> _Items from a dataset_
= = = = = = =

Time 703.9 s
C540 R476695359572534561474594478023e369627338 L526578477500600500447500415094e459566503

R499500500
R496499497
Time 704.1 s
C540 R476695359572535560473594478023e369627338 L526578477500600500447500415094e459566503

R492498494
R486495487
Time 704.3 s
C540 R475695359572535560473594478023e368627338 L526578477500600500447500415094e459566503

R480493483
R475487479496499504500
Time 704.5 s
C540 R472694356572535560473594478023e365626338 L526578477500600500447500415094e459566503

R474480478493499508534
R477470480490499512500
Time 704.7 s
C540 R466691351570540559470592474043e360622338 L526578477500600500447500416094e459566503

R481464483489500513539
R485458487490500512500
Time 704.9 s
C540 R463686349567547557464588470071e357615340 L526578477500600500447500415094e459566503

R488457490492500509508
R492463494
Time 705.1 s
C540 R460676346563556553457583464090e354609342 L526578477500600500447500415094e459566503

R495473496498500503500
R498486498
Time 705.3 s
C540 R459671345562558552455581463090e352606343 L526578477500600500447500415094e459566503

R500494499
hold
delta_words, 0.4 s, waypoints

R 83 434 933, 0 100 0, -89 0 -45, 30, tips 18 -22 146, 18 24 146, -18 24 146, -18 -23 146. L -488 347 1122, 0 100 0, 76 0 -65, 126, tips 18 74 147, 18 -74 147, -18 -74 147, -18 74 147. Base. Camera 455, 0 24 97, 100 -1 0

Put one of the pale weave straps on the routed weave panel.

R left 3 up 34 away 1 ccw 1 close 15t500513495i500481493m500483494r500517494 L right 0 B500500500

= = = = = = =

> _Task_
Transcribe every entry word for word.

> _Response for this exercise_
Time 703.9 s
C540 R476695359572534561474594478023e369627338 L526578477500600500447500415094e459566503

R499500500
R496499497
Time 704.1 s
C540 R476695359572535560473594478023e369627338 L526578477500600500447500415094e459566503

R492498494
R486495487
Time 704.3 s
C540 R475695359572535560473594478023e368627338 L526578477500600500447500415094e459566503

R480493483
R475487479496499504500
Time 704.5 s
C540 R472694356572535560473594478023e365626338 L526578477500600500447500415094e459566503

R474480478493499508534
R477470480490499512500
Time 704.7 s
C540 R466691351570540559470592474043e360622338 L526578477500600500447500416094e459566503

R481464483489500513539
R485458487490500512500
Time 704.9 s
C540 R463686349567547557464588470071e357615340 L526578477500600500447500415094e459566503

R488457490492500509508
R492463494
Time 705.1 s
C540 R460676346563556553457583464090e354609342 L526578477500600500447500415094e459566503

R495473496498500503500
R498486498
Time 705.3 s
C540 R459671345562558552455581463090e352606343 L526578477500600500447500415094e459566503

R500494499
hold
delta_words, 0.4 s, waypoints

R 83 434 933, 0 100 0, -89 0 -45, 30, tips 18 -22 146, 18 24 146, -18 24 146, -18 -23 146. L -488 347 1122, 0 100 0, 76 0 -65, 126, tips 18 74 147, 18 -74 147, -18 -74 147, -18 74 147. Base. Camera 455, 0 24 97, 100 -1 0

Put one of the pale weave straps on the routed weave panel.

R left 3 up 34 away 1 ccw 1 close 15t500513495i500481493m500483494r500517494 L right 0 B500500500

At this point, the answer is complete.